Erst wenige Tage ist es her, dass die 27-Jährige den grössten Triumph ihrer bisherigen Karriere feiern konnte: Als Kampagnenleiterin führte sie die Energiegesetz-Befürworter zum Sieg. Die Bilder, wie Curau im Freudentaumel die Hände zusammenschlägt und Grünen-Chefin Regula Rytz in die Arme fällt, flimmerten über die Bildschirme und zierten die Titelseiten.

Laura Curau (Kampagnenleiterin CVP), Alt-Nationalrat Ruedi Rechsteiner, Beat Jans (Nationalrat SP-BS), Roger Nordmann (Nationalrat SP-VD), Matthias Aebischer (Nationalrat SP-BE), Regula Rytz (Parteipr ...
Laura Curau (l.) mit ihren Mitstreitern am Abstimmungssonntag.Bild: KEYSTONE

«Als um halb eins die ersten Hochrechnungen kamen, wussten wir: Jetzt kann uns der Sieg niemand mehr nehmen», erinnert sich Curau. Nachdem sie wochenlang Kalt-Dusch-Argumente gekontert, Gegenangriffe ausgeheckt und Mitstreiter angefeuert hatte, erstrahlte die Schweizerkarte plötzlich so tiefgrün, wie es kaum jemand im Komitee zu träumen gewagt hätte. 58,2 Prozent der Stimmbürger bekannten sich zur Energiestrategie 2050.

Laura Curau (Kampagnenleiterin CVP) und Regula Rytz (Parteipraesidentin Gruene) freuen sich nach Bekanntgabe der ersten Hochrechnung, im Hauptquartier der Befuerworter der Energiestrategie 2050, am So ...
Curau und Rytz feiern ihren Sieg.Bild: KEYSTONE

Die Thurgauerin hat einen steilen Aufstieg hinter sich: Seit 18 bei der Jungen CVP, heuerte sie als 21-Jährige in der Kommunikationsabteilung der Mutterpartei als Praktikantin an. Und machte ihre Sache offenbar so gut, dass sie vier Jahre später – im Wahljahr 2015 – zur Nachfolgerin des abtretenden Kampagnenleiters ernannt wurde.

Sie strahle eine «Leichtigkeit und Offenheit aus, die alle überzeugt», sagt Grünen-Chefin Regula Rytz über Curau. Vor allem aber schaffe es die junge Campaignerin mit ihrer «unvoreingenommenen und diplomatischen Art, die unterschiedlichsten Parteien in einer Kampagne bei der Stange zu halten».

Kein Wunder: Wer beim Versuch die Heiratsstrafe abzuschaffen auf Support der SVP angewiesen ist, und gleichzeitig deren Asylreferendum vehement bekämpft, muss sich eine gewisse Leichtfüssigkeit bewahren. «Ich bin eine überzeugte Mittepolitikerin», erklärt Curau, deren Eltern und Bruder ebenfalls in der CVP engagiert sind.  

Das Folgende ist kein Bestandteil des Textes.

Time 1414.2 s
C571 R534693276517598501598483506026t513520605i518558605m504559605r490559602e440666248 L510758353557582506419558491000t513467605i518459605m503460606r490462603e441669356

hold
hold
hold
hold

«Für mich ist es sehr wertvoll, eine KMU-Tochter zu sein, und gleichzeitig zu wissen, worüber die Arbeiter in der Znüni-Pause beim Kaffee reden.»

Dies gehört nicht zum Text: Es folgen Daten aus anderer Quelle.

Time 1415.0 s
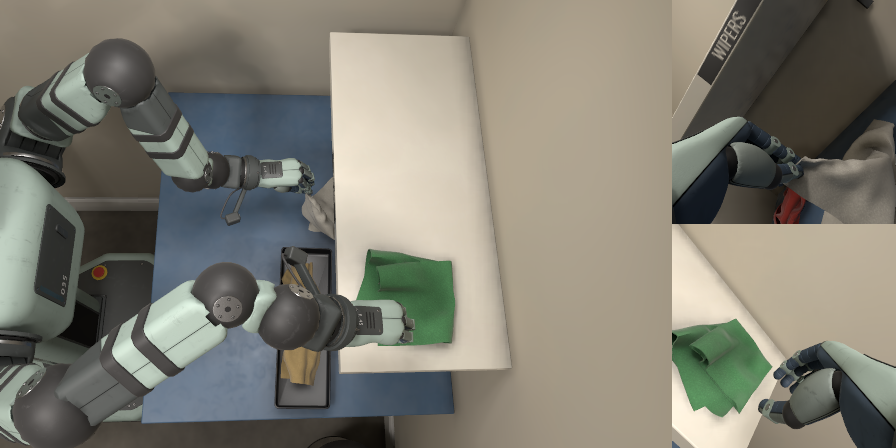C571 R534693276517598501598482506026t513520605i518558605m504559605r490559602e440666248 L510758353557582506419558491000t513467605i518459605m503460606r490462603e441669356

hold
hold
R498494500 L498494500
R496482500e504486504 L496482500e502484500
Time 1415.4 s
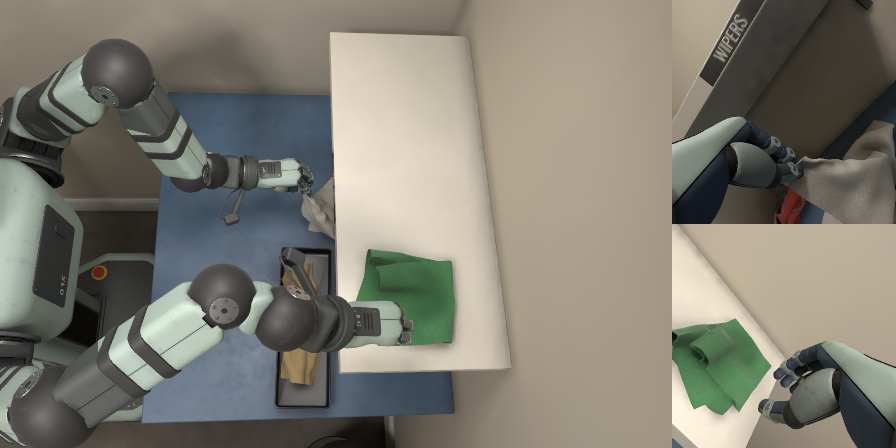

Im elterlichen Bau-Geschäft schliff Curau schon früh ihre Kommunikations-Skills. Als Studentin war sie für die PR-Arbeit der Firma verantwortlich. Manchmal, wenn Not am Mann war, ging sie auch selber als Hilfsarbeiterin auf den Bau. «Für mich ist es sehr wertvoll, eine KMU-Tochter zu sein, und gleichzeitig zu wissen, worüber die Arbeiter in der Znüni-Pause beim Kaffee reden», so Curau.

Sie ist nicht die einzige junge Campaignerin, die derzeit in Bundesbern für Furore sorgt. Als das Stimmvolk im Februar die Unternehmenssteuerreform III überraschend versenkte, war es die 32-jährige Andrea Arezina, die im Hintergrund die Fäden zog. Aktuell hat die SP-Frau die Finger beim Aufbau des Online-Magazins «Republik» im Spiel, dessen Crowdfunding alle Rekorde gebrochen hat.

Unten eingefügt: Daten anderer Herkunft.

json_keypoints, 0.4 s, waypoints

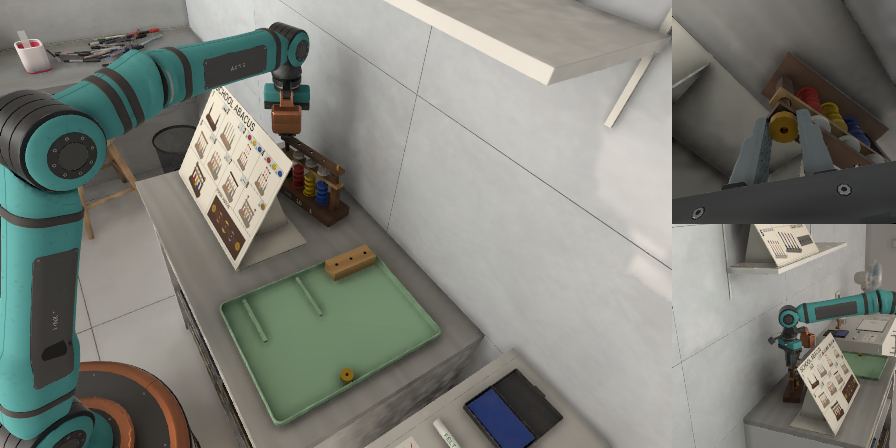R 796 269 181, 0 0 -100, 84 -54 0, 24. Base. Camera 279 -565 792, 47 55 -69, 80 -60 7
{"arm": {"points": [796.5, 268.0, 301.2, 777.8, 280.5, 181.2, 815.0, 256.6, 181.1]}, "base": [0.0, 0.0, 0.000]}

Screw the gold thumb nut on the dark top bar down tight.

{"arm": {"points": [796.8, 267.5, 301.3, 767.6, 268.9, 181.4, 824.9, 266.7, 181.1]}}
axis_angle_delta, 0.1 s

Erlöst nach dem Nein zur Unternehmenssteuerreform: Andrea Arezina (Mitte) jubelt mit der SP.
© Jonas Zürcher/az
Andrea Arezina führte die Nein-Kampagne zur Unternehmenssteuerreform III.

Und als im Februar vor einem Jahr «die Zivilgesellschaft» aufgestanden war, um gegen die Durchsetzungsinitiative der SVP zu kämpfen, gaben dabei zwei Komitees den Takt an: Während Andrea Arezina den «Dringenden Aufruf» orchestrierte, wurde Flavia Kleiner (26) zum Gesicht und zur Stimme der Operation Libero. Oder, wie es der «Tages-Anzeiger» ausdrückte: zum «Albtraum der SVP».

Flavia Kleiner, Co-Praesidentin der "Operation Libero", welche sich gegen die Durchsetzungsinitiative DSI einsetzt, vor dem Hotel Bellevue, dem Hauptquartier der buergerlichen Komitees zu de ...
Flavia Kleiner wurde im Februar 2016 zum Gesicht der Operation Libero.Bild: KEYSTONE

Auch Curau betont, als junge, weibliche Campaignerin sei sie in Bundesbern längst keine Ausnahmeerscheinung mehr. So bedankte sie sich am Tag nach der gewonnenen Energie-Abstimmung auf Twitter mit einer Reihe von Selfies bei ihren Mitstreiterinnen, darunter der verantwortlichen WWF-Projektleiterin Corinne Grässle. «Politik machen mit Powerfrauen!», überschrieb Curau die Bilderserie.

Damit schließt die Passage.